I think using jeTesBoxEditor is good for training process

في الجمعة، ٦ ديسمبر ٢٠٢٤، ١١:٠٧ ص Zdenko Podobny <zde...@gmail.com> كتب:

>
> Error: Tesseract (legacy) engine requested, but components are not present
> in /usr/local/share/tessdata/my_chi_sim.traineddata!!
>
>
> The message is clear. YOU require tesseract to use legacy engine
> explicitly but YOUR language datafile (you created by training) does not
> contain legacy model.
>
> Zdenko
>
>
> pi 6. 12. 2024 o 7:11 鹿青年 <luqingnian1...@gmail.com> napísal(a):
>
>> Hello, I tried to train a traineddata file myself, but an [Error]
>> occurred during use. Could you please give me some guidance on how to
>> resolve this error? Thank you very much.
>> Perform OCR
>> ···
>> tesseract 0791.tif stdout -l my_chi_sim --psm 6 --oem 2
>> ···
>> The error content is:
>> ····
>> Error: Tesseract (legacy) engine requested, but components are not
>> present in /usr/local/share/tessdata/my_chi_sim.traineddata!!
>> Failed loading language 'my_chi_sim'
>> Tesseract couldn't load any languages!
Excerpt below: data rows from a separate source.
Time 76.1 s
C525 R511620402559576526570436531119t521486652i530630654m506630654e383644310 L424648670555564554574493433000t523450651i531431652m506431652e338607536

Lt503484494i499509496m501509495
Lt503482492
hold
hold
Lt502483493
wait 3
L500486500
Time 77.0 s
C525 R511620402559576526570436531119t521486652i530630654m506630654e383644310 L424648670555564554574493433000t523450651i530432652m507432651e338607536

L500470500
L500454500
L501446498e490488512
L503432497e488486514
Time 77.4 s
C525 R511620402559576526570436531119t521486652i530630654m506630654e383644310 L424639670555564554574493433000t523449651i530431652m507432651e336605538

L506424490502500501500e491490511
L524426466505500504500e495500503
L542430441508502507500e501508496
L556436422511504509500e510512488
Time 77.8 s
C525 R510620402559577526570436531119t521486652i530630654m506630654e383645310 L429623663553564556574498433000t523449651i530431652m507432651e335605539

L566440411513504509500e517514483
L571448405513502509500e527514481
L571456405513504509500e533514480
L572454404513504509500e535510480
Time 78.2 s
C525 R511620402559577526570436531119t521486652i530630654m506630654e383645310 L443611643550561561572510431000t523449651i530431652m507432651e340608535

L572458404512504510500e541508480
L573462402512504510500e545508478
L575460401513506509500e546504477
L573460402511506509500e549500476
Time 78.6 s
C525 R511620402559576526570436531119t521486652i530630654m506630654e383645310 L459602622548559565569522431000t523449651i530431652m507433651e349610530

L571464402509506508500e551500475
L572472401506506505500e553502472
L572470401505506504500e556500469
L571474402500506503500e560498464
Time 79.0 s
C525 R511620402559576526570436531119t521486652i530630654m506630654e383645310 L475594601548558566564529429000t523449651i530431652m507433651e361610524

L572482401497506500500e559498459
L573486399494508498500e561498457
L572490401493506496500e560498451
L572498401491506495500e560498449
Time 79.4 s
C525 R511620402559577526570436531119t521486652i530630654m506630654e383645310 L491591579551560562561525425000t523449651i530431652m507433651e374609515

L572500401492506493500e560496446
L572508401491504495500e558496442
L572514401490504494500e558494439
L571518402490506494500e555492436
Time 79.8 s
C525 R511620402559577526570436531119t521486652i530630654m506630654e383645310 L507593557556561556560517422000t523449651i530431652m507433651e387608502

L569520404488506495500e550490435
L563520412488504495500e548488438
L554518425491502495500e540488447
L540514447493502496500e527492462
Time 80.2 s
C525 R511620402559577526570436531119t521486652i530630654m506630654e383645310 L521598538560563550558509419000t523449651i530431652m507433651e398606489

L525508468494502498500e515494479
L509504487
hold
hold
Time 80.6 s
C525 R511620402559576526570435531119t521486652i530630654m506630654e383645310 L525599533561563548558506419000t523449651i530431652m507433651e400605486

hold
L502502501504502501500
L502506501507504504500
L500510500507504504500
>> Could not initialize tesseract.
>> ····
>>
>> My training steps are as follows:
>>
>> Punctuation Dictionary:
>> dawg2wordlist d:\tesseract\tessdata_best\chi_sim.lstm-unicharset
>> d:\tesseract\tessdata_best\chi_sim.lstm-punc-dawg
>> d:\tesseract\tessdata_best\punc.txt
>>
>>
>> Let’s start with the key steps
>> 2. Generate character set lstm-unicharset file
>> 1. Generate character set txt file
>>
>> text2image --text d:\tesseract\chi_sim.txt --outputbase
>> d:\tesseract\chi_sim --fonts_dir C:\Windows\Fonts --font="simhei"
>> --fontconfig_tmpdir d:\tesseract\tmp
>>
>>
>> 3. Generate character set lstm-unicharset file
>>
>> 1) Generate with box file
>> unicharset_extractor --norm_mode 3 --output_unicharset
>> d:\tesseract\chi_sim.lstm-unicharset d:\tesseract\chi_sim.box
>>
>> 2) Generate with txt file
>> unicharset_extractor --norm_mode 3 --output_unicharset
>> d:\tesseract\chi_sim.lstm-unicharset d:\tesseract\chi_sim.txt
>>
>>
>> 3. Generate starter traineddata file
>> 1. Generate dictionary text file
>> Refer to the 3 dictionary files in the d:\tesseract\tessdata_best folder
>> (word text, number numbers, punc punctuation marks)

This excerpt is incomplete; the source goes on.